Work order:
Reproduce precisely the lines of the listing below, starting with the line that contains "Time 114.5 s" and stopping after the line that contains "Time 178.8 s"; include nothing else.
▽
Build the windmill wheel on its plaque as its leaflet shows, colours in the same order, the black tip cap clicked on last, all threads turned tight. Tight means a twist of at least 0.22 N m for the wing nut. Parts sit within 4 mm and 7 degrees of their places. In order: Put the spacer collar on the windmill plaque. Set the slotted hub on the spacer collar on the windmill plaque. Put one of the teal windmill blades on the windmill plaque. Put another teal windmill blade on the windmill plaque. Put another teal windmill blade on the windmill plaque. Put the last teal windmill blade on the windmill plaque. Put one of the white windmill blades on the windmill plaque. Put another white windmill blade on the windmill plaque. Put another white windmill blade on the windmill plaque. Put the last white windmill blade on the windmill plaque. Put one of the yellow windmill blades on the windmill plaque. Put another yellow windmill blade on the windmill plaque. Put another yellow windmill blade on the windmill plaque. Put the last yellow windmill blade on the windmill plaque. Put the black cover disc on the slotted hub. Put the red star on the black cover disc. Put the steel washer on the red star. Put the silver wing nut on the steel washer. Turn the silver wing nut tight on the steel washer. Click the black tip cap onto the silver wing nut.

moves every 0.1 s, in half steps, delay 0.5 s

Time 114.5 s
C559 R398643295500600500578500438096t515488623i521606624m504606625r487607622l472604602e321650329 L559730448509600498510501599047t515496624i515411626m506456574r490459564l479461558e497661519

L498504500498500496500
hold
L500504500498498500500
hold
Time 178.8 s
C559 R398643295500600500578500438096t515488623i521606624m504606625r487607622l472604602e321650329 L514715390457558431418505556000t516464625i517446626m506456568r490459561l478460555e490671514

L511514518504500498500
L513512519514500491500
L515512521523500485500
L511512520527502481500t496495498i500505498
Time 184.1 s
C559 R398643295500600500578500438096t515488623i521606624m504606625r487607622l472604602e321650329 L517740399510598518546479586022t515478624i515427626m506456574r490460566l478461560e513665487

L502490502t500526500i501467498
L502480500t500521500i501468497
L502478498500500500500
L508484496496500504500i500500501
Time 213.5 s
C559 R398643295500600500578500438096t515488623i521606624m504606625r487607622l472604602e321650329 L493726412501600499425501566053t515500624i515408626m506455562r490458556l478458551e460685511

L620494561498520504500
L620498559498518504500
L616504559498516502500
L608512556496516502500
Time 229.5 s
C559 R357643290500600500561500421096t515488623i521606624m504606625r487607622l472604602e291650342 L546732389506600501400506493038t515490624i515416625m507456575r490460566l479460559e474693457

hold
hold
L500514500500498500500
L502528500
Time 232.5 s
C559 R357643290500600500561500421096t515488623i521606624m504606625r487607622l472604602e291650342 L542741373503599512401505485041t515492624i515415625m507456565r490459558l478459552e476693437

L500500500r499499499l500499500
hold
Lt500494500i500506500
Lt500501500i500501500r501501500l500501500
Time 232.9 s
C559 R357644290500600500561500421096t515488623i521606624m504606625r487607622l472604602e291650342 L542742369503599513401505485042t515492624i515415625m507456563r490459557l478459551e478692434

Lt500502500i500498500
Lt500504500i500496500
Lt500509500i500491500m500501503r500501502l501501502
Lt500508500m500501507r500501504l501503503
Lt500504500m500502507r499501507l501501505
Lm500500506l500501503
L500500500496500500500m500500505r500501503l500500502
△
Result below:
Time 114.5 s
C559 R398643295500600500578500438096t515488623i521606624m504606625r487607622l472604602e321650329 L559730448509600498510501599047t515496624i515411626m506456574r490459564l479461558e497661519

L498504500498500496500
hold
L500504500498498500500
hold
Time 178.8 s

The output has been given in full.